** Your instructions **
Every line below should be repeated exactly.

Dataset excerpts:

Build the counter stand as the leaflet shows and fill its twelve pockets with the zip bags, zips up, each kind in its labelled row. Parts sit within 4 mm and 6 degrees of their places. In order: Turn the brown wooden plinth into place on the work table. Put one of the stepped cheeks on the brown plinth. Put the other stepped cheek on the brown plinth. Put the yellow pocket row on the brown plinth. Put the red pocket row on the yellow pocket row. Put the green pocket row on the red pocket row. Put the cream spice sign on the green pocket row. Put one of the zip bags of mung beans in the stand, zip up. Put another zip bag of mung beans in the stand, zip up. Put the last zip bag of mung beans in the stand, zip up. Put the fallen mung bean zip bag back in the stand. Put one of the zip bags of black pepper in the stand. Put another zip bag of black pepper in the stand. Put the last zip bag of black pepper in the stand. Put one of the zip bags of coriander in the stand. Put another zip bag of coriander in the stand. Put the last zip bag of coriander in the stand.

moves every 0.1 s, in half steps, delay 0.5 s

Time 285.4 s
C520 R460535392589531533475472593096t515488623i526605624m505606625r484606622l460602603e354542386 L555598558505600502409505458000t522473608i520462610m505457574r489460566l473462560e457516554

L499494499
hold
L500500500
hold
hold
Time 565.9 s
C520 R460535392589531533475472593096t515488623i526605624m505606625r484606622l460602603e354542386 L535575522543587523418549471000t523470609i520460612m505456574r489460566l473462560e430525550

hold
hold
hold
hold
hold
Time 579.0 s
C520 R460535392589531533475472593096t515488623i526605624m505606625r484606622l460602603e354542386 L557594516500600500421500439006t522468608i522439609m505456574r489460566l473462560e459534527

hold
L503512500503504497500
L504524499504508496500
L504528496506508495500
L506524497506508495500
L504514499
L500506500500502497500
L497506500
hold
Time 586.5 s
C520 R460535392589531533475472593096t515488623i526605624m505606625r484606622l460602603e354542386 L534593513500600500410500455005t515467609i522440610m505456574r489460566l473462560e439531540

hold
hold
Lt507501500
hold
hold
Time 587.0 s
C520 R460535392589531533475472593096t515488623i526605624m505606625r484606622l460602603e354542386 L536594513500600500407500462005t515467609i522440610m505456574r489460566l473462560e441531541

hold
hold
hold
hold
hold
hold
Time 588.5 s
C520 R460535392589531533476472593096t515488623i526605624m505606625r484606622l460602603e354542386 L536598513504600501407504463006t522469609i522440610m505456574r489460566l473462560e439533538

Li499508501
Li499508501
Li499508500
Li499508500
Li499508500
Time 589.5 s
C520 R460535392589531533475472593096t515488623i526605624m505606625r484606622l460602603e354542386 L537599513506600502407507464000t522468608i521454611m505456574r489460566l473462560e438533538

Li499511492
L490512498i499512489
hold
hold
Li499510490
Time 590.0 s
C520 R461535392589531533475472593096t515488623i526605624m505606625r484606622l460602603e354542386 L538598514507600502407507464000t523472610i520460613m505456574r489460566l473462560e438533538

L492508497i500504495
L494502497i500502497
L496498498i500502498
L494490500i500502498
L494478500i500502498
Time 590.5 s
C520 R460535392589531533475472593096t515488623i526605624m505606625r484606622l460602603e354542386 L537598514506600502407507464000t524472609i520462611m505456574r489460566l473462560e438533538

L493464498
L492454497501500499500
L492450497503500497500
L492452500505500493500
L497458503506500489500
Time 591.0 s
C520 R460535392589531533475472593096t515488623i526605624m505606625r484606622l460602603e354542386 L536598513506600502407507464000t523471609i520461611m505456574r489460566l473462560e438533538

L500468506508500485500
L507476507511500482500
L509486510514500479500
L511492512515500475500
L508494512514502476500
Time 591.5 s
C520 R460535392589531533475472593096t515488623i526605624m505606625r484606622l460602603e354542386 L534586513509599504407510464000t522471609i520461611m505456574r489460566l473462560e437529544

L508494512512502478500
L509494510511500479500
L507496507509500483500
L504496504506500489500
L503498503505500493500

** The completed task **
Build the counter stand as the leaflet shows and fill its twelve pockets with the zip bags, zips up, each kind in its labelled row. Parts sit within 4 mm and 6 degrees of their places. In order: Turn the brown wooden plinth into place on the work table. Put one of the stepped cheeks on the brown plinth. Put the other stepped cheek on the brown plinth. Put the yellow pocket row on the brown plinth. Put the red pocket row on the yellow pocket row. Put the green pocket row on the red pocket row. Put the cream spice sign on the green pocket row. Put one of the zip bags of mung beans in the stand, zip up. Put another zip bag of mung beans in the stand, zip up. Put the last zip bag of mung beans in the stand, zip up. Put the fallen mung bean zip bag back in the stand. Put one of the zip bags of black pepper in the stand. Put another zip bag of black pepper in the stand. Put the last zip bag of black pepper in the stand. Put one of the zip bags of coriander in the stand. Put another zip bag of coriander in the stand. Put the last zip bag of coriander in the stand.

moves every 0.1 s, in half steps, delay 0.5 s

Time 285.4 s
C520 R460535392589531533475472593096t515488623i526605624m505606625r484606622l460602603e354542386 L555598558505600502409505458000t522473608i520462610m505457574r489460566l473462560e457516554

L499494499
hold
L500500500
hold
hold
Time 565.9 s
C520 R460535392589531533475472593096t515488623i526605624m505606625r484606622l460602603e354542386 L535575522543587523418549471000t523470609i520460612m505456574r489460566l473462560e430525550

hold
hold
hold
hold
hold
Time 579.0 s
C520 R460535392589531533475472593096t515488623i526605624m505606625r484606622l460602603e354542386 L557594516500600500421500439006t522468608i522439609m505456574r489460566l473462560e459534527

hold
L503512500503504497500
L504524499504508496500
L504528496506508495500
L506524497506508495500
L504514499
L500506500500502497500
L497506500
hold
Time 586.5 s
C520 R460535392589531533475472593096t515488623i526605624m505606625r484606622l460602603e354542386 L534593513500600500410500455005t515467609i522440610m505456574r489460566l473462560e439531540

hold
hold
Lt507501500
hold
hold
Time 587.0 s
C520 R460535392589531533475472593096t515488623i526605624m505606625r484606622l460602603e354542386 L536594513500600500407500462005t515467609i522440610m505456574r489460566l473462560e441531541

hold
hold
hold
hold
hold
hold
Time 588.5 s
C520 R460535392589531533476472593096t515488623i526605624m505606625r484606622l460602603e354542386 L536598513504600501407504463006t522469609i522440610m505456574r489460566l473462560e439533538

Li499508501
Li499508501
Li499508500
Li499508500
Li499508500
Time 589.5 s
C520 R460535392589531533475472593096t515488623i526605624m505606625r484606622l460602603e354542386 L537599513506600502407507464000t522468608i521454611m505456574r489460566l473462560e438533538

Li499511492
L490512498i499512489
hold
hold
Li499510490
Time 590.0 s
C520 R461535392589531533475472593096t515488623i526605624m505606625r484606622l460602603e354542386 L538598514507600502407507464000t523472610i520460613m505456574r489460566l473462560e438533538

L492508497i500504495
L494502497i500502497
L496498498i500502498
L494490500i500502498
L494478500i500502498
Time 590.5 s
C520 R460535392589531533475472593096t515488623i526605624m505606625r484606622l460602603e354542386 L537598514506600502407507464000t524472609i520462611m505456574r489460566l473462560e438533538

L493464498
L492454497501500499500
L492450497503500497500
L492452500505500493500
L497458503506500489500
Time 591.0 s
C520 R460535392589531533475472593096t515488623i526605624m505606625r484606622l460602603e354542386 L536598513506600502407507464000t523471609i520461611m505456574r489460566l473462560e438533538

L500468506508500485500
L507476507511500482500
L509486510514500479500
L511492512515500475500
L508494512514502476500
Time 591.5 s
C520 R460535392589531533475472593096t515488623i526605624m505606625r484606622l460602603e354542386 L534586513509599504407510464000t522471609i520461611m505456574r489460566l473462560e437529544

L508494512512502478500
L509494510511500479500
L507496507509500483500
L504496504506500489500
L503498503505500493500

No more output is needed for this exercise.